The reaction to XML is not an emotional reaction per-se. If there were
not so many solid technical reasons for excluding XML from pre-DATA
authentication (bandwidth and parser overhead primarily) I would not
object to it. XML is mother beautiful in the right context. Pre-DATA
SMTP source validation and DNS is not that context.

Personally, I have at least as many problems with the "caller-id
algorithm" to select the domain to check.  It is rapidly changing, and
untested.  It will require changes to most MUAs to correctly display
the verified address before it will become useful.  It doesn't stop
bounces until after the "flag day".  From what I know, the C-ID
algorithm breaks around 20% of the mailing lists, where-as SPF breaks
none.



The PRA algorithm is a more fundamental change than XML. But, I think based on my experience here, and in SPAM-L and MARID, it is still possible to get what most domain owners want out of the new selection method.

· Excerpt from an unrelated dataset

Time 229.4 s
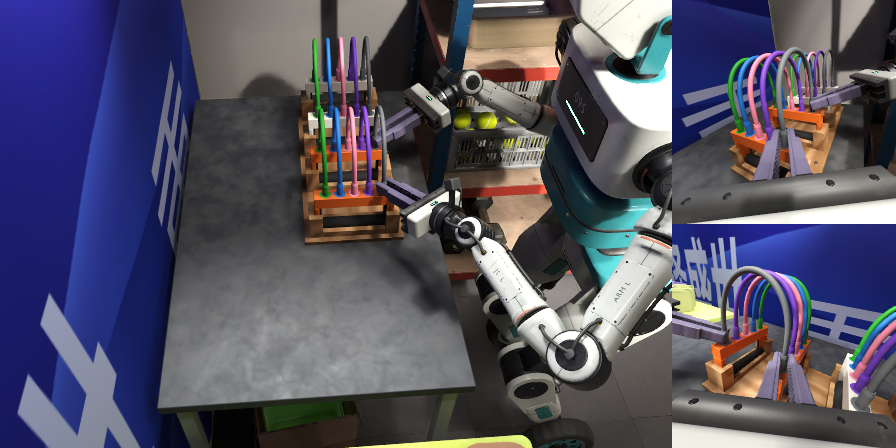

PRA means that the new protocol is NOT pre-DATA source validation.
Therefore, the new protocol is NOT a replacement for SPFv1, however
beautiful and effective it may be, and whatever the people who
hashed it out might think.

In other words, not operating on any message headers is seen as a defect in SPF, and not operating on the envelope info is seen as a defect in CID. I am willing to consent to groveling through DATA headers, in order to get the best of both worlds, provided there is a coherent strategy for getting 2821 MAIL FROM rejections as a logical next step.

I think it's a good thing. If it turns out to not be a better thing than SPF+SRS, then we still have the option of rolling out SPF+SRS.

I would say that what the NP does is necessary, but it does not
provide the advantages of SPF, and does not replace SPF.

I say, WE NEED something like the proposed protocol. The discussion
for the new protocol SHOULD CONTINUE, but it DOES NOT replace SPF.